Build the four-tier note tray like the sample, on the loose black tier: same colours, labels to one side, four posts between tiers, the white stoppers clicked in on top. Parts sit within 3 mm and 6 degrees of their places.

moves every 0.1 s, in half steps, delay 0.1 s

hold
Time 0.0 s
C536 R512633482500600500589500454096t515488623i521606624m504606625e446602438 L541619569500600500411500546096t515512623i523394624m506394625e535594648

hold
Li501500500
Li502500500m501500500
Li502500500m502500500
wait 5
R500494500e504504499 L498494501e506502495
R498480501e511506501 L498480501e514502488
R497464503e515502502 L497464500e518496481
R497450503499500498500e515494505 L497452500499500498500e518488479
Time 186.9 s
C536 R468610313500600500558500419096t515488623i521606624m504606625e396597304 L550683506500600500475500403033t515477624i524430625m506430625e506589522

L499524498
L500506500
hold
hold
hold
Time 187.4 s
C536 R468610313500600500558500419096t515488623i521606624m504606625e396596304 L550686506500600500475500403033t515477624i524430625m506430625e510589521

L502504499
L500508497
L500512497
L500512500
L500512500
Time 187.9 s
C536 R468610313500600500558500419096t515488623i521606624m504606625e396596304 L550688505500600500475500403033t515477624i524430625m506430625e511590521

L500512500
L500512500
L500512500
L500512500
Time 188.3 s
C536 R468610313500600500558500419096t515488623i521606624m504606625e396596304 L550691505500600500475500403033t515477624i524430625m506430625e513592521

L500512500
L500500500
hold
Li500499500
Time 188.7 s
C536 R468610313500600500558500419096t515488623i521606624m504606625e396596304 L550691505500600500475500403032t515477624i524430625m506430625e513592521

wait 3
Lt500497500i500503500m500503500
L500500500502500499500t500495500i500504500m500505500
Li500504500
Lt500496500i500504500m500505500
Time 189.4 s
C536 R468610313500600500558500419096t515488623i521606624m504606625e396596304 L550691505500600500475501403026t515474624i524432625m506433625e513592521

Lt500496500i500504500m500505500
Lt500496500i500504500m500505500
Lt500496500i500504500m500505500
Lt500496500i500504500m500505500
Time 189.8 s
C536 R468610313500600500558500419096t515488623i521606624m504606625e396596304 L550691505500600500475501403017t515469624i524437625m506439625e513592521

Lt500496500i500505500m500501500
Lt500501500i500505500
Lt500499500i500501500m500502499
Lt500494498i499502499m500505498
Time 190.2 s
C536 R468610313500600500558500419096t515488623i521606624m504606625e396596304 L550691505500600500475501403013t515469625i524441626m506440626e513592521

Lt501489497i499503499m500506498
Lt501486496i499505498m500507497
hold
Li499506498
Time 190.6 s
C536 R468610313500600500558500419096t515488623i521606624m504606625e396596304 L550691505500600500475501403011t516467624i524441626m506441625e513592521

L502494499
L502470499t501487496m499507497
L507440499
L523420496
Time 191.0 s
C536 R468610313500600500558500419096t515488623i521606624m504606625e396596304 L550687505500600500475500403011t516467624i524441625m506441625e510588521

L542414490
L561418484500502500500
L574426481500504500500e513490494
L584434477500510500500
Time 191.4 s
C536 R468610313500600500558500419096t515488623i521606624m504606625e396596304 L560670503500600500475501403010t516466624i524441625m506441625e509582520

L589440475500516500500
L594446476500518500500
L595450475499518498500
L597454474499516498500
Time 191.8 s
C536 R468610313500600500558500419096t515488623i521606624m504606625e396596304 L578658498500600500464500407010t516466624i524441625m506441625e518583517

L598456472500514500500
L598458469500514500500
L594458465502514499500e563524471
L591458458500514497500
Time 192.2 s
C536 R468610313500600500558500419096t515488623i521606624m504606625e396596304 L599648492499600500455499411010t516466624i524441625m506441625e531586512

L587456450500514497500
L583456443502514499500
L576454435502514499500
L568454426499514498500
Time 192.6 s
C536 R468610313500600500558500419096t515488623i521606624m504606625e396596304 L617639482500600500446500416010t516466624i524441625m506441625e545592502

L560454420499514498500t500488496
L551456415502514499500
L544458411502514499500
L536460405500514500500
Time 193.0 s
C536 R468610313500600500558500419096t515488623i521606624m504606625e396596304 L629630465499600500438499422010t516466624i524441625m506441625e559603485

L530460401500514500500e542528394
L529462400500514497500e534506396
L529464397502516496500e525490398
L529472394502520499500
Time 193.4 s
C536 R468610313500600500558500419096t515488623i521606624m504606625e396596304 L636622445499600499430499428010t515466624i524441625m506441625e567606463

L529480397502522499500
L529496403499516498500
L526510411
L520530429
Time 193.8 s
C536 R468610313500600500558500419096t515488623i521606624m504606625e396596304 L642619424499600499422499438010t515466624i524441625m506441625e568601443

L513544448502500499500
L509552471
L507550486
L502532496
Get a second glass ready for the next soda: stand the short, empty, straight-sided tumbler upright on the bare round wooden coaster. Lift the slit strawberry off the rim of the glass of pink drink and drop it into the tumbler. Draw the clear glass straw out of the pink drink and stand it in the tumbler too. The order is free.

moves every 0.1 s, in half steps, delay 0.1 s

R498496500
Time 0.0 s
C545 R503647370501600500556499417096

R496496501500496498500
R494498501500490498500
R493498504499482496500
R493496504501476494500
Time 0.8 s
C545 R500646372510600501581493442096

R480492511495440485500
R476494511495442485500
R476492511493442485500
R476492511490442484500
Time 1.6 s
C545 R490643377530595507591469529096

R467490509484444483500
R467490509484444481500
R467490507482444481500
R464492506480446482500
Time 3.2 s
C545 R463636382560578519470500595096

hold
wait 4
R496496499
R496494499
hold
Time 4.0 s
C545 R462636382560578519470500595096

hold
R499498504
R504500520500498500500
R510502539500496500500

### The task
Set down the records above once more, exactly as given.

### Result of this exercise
Build the four-tier note tray like the sample, on the loose black tier: same colours, labels to one side, four posts between tiers, the white stoppers clicked in on top. Parts sit within 3 mm and 6 degrees of their places.

moves every 0.1 s, in half steps, delay 0.1 s

hold
Time 0.0 s
C536 R512633482500600500589500454096t515488623i521606624m504606625e446602438 L541619569500600500411500546096t515512623i523394624m506394625e535594648

hold
Li501500500
Li502500500m501500500
Li502500500m502500500
wait 5
R500494500e504504499 L498494501e506502495
R498480501e511506501 L498480501e514502488
R497464503e515502502 L497464500e518496481
R497450503499500498500e515494505 L497452500499500498500e518488479
Time 186.9 s
C536 R468610313500600500558500419096t515488623i521606624m504606625e396597304 L550683506500600500475500403033t515477624i524430625m506430625e506589522

L499524498
L500506500
hold
hold
hold
Time 187.4 s
C536 R468610313500600500558500419096t515488623i521606624m504606625e396596304 L550686506500600500475500403033t515477624i524430625m506430625e510589521

L502504499
L500508497
L500512497
L500512500
L500512500
Time 187.9 s
C536 R468610313500600500558500419096t515488623i521606624m504606625e396596304 L550688505500600500475500403033t515477624i524430625m506430625e511590521

L500512500
L500512500
L500512500
L500512500
Time 188.3 s
C536 R468610313500600500558500419096t515488623i521606624m504606625e396596304 L550691505500600500475500403033t515477624i524430625m506430625e513592521

L500512500
L500500500
hold
Li500499500
Time 188.7 s
C536 R468610313500600500558500419096t515488623i521606624m504606625e396596304 L550691505500600500475500403032t515477624i524430625m506430625e513592521

wait 3
Lt500497500i500503500m500503500
L500500500502500499500t500495500i500504500m500505500
Li500504500
Lt500496500i500504500m500505500
Time 189.4 s
C536 R468610313500600500558500419096t515488623i521606624m504606625e396596304 L550691505500600500475501403026t515474624i524432625m506433625e513592521

Lt500496500i500504500m500505500
Lt500496500i500504500m500505500
Lt500496500i500504500m500505500
Lt500496500i500504500m500505500
Time 189.8 s
C536 R468610313500600500558500419096t515488623i521606624m504606625e396596304 L550691505500600500475501403017t515469624i524437625m506439625e513592521

Lt500496500i500505500m500501500
Lt500501500i500505500
Lt500499500i500501500m500502499
Lt500494498i499502499m500505498
Time 190.2 s
C536 R468610313500600500558500419096t515488623i521606624m504606625e396596304 L550691505500600500475501403013t515469625i524441626m506440626e513592521

Lt501489497i499503499m500506498
Lt501486496i499505498m500507497
hold
Li499506498
Time 190.6 s
C536 R468610313500600500558500419096t515488623i521606624m504606625e396596304 L550691505500600500475501403011t516467624i524441626m506441625e513592521

L502494499
L502470499t501487496m499507497
L507440499
L523420496
Time 191.0 s
C536 R468610313500600500558500419096t515488623i521606624m504606625e396596304 L550687505500600500475500403011t516467624i524441625m506441625e510588521

L542414490
L561418484500502500500
L574426481500504500500e513490494
L584434477500510500500
Time 191.4 s
C536 R468610313500600500558500419096t515488623i521606624m504606625e396596304 L560670503500600500475501403010t516466624i524441625m506441625e509582520

L589440475500516500500
L594446476500518500500
L595450475499518498500
L597454474499516498500
Time 191.8 s
C536 R468610313500600500558500419096t515488623i521606624m504606625e396596304 L578658498500600500464500407010t516466624i524441625m506441625e518583517

L598456472500514500500
L598458469500514500500
L594458465502514499500e563524471
L591458458500514497500
Time 192.2 s
C536 R468610313500600500558500419096t515488623i521606624m504606625e396596304 L599648492499600500455499411010t516466624i524441625m506441625e531586512

L587456450500514497500
L583456443502514499500
L576454435502514499500
L568454426499514498500
Time 192.6 s
C536 R468610313500600500558500419096t515488623i521606624m504606625e396596304 L617639482500600500446500416010t516466624i524441625m506441625e545592502

L560454420499514498500t500488496
L551456415502514499500
L544458411502514499500
L536460405500514500500
Time 193.0 s
C536 R468610313500600500558500419096t515488623i521606624m504606625e396596304 L629630465499600500438499422010t516466624i524441625m506441625e559603485

L530460401500514500500e542528394
L529462400500514497500e534506396
L529464397502516496500e525490398
L529472394502520499500
Time 193.4 s
C536 R468610313500600500558500419096t515488623i521606624m504606625e396596304 L636622445499600499430499428010t515466624i524441625m506441625e567606463

L529480397502522499500
L529496403499516498500
L526510411
L520530429
Time 193.8 s
C536 R468610313500600500558500419096t515488623i521606624m504606625e396596304 L642619424499600499422499438010t515466624i524441625m506441625e568601443

L513544448502500499500
L509552471
L507550486
L502532496
Get a second glass ready for the next soda: stand the short, empty, straight-sided tumbler upright on the bare round wooden coaster. Lift the slit strawberry off the rim of the glass of pink drink and drop it into the tumbler. Draw the clear glass straw out of the pink drink and stand it in the tumbler too. The order is free.

moves every 0.1 s, in half steps, delay 0.1 s

R498496500
Time 0.0 s
C545 R503647370501600500556499417096

R496496501500496498500
R494498501500490498500
R493498504499482496500
R493496504501476494500
Time 0.8 s
C545 R500646372510600501581493442096

R480492511495440485500
R476494511495442485500
R476492511493442485500
R476492511490442484500
Time 1.6 s
C545 R490643377530595507591469529096

R467490509484444483500
R467490509484444481500
R467490507482444481500
R464492506480446482500
Time 3.2 s
C545 R463636382560578519470500595096

hold
wait 4
R496496499
R496494499
hold
Time 4.0 s
C545 R462636382560578519470500595096

hold
R499498504
R504500520500498500500
R510502539500496500500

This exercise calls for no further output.